The purpose of this example is to highlight the utility of Skafos, Metis Machine's data science operationalization and delivery platform. In this example, we will:
- Build and train a model predicting cell phone churn with data on a public S3 bucket
- Save this model to a private S3 bucket
- Score new customers using this model and save these scores.
- Access these scores via an API and S3.
The figure below provides a functional architecture for this process.
- Sign up for a Skafos account
- Install skafos on your machine
- Authenticate your account via the
skafos auth
command. - A working knowledge of how to use git.
The source data for this example is available in a public S3 bucket provided by Metis Machine. In the steps below, we will describe how to access it. No code modifications are required to access the input data.
This data has been slightly modified from its source, which is freely available and can be found here or here.
In the following step-by-step guide, we will walk you through how to use the code in this repository to run a job on Skafos. Following completion of this tutorial, you should be able to:
- Run the existing code and access its output on S3.
- Replace the provided data and model with your own data and model.
- Fork the churn-model-demo from github. This code is freely available as part of the Skafos organization. Note that the README is a copy of these instructions.
- Clone the forked repo to your machine, and add an upstream remote to connect to the original repo, if desired.
Each Skafos project will need its own project token and unique metis.config.yml
file. The example metis.config.yml.example
provided in this repo is the identical to what you will need, but the project token and job ids are tied to another Skafos account and organization.
Creating your own metis.config.yml
file is simple and described below.
Once in top level of the working directory of this project, type: skafos init
on the command line. This will generate a new metis.config.yml
file that is tied to your Skafos account and organization.
Open up this config file and edit the first job id to match the example .yml file included in the repo. Specifically, modify the following:
language: python
name: build-churn-model
entrypoint: build-churn-model.py
Note: Do not edit the project token or job_ids in the .yml file. Otherwise, Skafos will not recognize and run your job.

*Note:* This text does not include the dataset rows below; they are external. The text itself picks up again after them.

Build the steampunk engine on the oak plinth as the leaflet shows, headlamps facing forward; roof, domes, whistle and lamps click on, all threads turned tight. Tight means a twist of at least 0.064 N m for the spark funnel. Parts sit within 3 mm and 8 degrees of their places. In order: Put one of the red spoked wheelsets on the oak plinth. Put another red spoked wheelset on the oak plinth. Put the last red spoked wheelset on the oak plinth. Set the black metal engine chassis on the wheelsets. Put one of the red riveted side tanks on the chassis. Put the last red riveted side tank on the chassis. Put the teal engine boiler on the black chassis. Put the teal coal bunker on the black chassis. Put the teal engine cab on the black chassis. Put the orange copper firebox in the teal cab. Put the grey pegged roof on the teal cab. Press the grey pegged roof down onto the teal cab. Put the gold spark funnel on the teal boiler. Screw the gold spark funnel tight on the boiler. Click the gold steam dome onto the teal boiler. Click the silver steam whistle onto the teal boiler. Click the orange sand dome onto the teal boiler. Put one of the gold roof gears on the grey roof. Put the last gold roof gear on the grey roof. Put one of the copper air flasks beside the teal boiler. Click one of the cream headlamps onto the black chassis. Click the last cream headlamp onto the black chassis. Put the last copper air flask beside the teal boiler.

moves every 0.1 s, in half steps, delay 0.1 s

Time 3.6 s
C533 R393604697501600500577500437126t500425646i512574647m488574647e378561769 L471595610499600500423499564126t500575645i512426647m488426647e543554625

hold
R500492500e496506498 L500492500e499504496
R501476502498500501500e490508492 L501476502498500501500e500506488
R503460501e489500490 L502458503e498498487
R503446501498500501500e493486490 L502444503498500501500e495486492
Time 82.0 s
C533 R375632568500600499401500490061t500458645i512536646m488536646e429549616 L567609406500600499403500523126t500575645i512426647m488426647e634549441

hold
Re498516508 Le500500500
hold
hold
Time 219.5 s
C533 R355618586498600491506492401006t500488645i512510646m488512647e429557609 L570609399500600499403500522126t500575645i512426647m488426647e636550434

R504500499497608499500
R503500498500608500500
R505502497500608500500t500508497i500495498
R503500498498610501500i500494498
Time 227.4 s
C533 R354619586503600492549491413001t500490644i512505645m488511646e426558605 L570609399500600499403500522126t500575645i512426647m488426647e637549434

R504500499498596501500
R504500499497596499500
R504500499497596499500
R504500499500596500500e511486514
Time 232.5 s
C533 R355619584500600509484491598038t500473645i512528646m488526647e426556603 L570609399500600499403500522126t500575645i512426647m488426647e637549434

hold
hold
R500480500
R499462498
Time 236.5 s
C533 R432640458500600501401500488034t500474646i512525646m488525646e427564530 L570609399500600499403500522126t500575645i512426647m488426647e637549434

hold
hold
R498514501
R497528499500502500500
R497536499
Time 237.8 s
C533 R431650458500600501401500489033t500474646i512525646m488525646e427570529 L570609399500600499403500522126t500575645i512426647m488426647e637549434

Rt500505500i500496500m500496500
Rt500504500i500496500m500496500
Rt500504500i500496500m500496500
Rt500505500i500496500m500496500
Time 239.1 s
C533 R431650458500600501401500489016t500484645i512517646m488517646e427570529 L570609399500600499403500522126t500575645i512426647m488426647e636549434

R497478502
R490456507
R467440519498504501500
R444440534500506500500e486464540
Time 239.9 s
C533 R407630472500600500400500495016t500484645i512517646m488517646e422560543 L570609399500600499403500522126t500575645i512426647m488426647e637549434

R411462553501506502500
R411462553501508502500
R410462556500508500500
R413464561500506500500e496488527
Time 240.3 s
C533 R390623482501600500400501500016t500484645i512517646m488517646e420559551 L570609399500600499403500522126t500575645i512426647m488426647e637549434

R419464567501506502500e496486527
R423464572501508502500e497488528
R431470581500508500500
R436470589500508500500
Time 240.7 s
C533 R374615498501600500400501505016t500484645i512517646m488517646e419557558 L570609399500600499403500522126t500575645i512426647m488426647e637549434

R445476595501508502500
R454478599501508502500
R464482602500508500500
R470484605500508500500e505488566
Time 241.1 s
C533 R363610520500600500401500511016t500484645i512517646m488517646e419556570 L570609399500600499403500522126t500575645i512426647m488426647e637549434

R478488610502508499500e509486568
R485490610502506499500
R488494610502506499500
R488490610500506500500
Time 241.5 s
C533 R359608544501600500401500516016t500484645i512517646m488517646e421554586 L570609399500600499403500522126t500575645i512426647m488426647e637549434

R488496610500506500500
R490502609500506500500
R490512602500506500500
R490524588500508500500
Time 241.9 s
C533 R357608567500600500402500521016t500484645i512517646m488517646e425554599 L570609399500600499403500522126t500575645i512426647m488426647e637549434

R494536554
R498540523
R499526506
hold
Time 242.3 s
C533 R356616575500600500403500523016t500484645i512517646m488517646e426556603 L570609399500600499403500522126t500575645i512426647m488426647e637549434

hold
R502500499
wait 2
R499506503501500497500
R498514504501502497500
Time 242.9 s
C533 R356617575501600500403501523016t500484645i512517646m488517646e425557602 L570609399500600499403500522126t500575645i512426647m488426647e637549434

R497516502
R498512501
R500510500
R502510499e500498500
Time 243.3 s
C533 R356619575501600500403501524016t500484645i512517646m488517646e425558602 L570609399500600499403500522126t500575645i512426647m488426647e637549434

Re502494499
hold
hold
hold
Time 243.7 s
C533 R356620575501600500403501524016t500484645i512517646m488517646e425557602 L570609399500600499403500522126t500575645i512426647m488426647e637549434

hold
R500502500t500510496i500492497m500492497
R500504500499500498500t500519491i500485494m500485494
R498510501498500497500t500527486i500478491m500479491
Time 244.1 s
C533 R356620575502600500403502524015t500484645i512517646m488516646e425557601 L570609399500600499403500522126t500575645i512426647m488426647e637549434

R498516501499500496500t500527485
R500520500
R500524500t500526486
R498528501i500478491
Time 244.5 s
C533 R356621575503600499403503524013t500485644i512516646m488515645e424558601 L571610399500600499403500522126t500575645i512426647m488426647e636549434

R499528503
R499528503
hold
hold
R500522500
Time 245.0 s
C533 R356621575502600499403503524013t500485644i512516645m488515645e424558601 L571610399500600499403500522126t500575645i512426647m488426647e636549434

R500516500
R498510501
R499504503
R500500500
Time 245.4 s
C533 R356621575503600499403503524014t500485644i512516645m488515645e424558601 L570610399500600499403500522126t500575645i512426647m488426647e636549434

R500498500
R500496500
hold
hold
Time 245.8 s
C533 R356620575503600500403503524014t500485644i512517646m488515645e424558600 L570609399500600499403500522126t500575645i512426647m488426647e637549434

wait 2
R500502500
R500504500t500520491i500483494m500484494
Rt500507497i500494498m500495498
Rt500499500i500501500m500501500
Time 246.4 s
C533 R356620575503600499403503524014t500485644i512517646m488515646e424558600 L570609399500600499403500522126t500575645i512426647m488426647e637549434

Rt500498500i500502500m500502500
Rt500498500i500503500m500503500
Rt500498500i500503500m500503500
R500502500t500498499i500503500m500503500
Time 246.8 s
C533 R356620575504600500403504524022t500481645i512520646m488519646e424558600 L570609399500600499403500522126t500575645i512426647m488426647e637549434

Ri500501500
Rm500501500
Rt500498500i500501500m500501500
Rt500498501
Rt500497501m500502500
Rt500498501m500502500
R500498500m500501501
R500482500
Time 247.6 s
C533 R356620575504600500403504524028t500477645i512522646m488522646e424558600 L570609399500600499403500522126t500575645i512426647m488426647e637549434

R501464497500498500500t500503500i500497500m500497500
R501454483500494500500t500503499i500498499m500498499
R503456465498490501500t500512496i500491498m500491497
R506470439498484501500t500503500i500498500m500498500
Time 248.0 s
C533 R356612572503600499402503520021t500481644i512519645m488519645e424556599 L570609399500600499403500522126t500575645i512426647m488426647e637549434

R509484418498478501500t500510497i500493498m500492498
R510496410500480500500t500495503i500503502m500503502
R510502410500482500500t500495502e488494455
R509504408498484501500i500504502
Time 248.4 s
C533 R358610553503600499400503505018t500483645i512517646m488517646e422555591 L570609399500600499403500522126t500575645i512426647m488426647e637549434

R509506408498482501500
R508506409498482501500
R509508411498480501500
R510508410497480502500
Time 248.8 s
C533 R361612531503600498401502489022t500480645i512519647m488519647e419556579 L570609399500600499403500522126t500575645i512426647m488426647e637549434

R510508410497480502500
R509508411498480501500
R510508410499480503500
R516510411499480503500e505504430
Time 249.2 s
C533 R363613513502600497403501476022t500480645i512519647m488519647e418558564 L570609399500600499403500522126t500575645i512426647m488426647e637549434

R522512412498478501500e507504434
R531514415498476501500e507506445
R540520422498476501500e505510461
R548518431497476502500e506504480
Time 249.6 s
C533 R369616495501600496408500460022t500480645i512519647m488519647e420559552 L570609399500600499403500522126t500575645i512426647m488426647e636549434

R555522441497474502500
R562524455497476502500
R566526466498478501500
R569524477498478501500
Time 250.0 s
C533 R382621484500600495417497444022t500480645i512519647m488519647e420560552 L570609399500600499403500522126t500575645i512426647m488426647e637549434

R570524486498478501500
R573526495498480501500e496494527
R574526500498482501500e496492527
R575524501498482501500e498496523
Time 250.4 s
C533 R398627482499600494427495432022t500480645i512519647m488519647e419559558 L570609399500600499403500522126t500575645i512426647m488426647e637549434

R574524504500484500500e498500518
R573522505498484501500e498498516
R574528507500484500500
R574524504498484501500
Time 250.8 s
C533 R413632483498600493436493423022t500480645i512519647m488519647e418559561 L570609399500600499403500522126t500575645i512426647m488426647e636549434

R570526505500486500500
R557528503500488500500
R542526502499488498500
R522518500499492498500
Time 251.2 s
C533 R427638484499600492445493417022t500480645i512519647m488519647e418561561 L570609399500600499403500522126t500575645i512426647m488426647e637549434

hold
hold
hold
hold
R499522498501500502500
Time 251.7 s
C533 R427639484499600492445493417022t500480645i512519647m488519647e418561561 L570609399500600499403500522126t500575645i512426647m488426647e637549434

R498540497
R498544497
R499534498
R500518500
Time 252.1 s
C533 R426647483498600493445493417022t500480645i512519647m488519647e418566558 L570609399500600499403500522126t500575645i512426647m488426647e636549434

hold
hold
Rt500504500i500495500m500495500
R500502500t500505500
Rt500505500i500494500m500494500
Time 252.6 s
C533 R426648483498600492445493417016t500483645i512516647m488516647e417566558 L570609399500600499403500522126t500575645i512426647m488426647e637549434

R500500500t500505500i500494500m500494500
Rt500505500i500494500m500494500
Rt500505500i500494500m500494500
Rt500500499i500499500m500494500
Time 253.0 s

In the example metis.config.yml
file, you'll not that there are two jobs: one to build a model, and one to score new users. You will need to add a second job to your Skafos project via the following command on the command line:
skafos create job score-new-users --project <insert-your-project-token-here>
This will output a job_id on the command line. Copy this job id to your metis.config.yml
file, again using the example yaml file as a template, and including the following:
language: python
name: score-new-users
entrypoint: score-new-users.py`
dependencies: [<job-id for build-churn-model.py>]
This dependency will ensure that new users are not scored until the churn model has been built. If build-churn-model.py
does not complete, then score-new-users.py
will not run.
Now that your metis.config.yml
file has all the necessary components, add it to the repo, commit, and push.
In Steps 3 and 4 above, you initialized a Skafos project so you can run the cloned repo in Skafos. Now, you will need to add the Skafos app to your github repository.
To do this, navigate to the Settings page for your organization, click on Installed GitHub Apps to add the Skafos app to this repository. Alternatively, if this repo is not part of an organization, navigate to your Settings page, click on Applications, and install the Skafos app.
In common/data.py
, the AWS information to retrieve input data and store output models and data is provided. The input S3 bucket and file names do not need to be modified; however, the location of the output models and scores will need to be updated in the code, as well as the specified keyspace.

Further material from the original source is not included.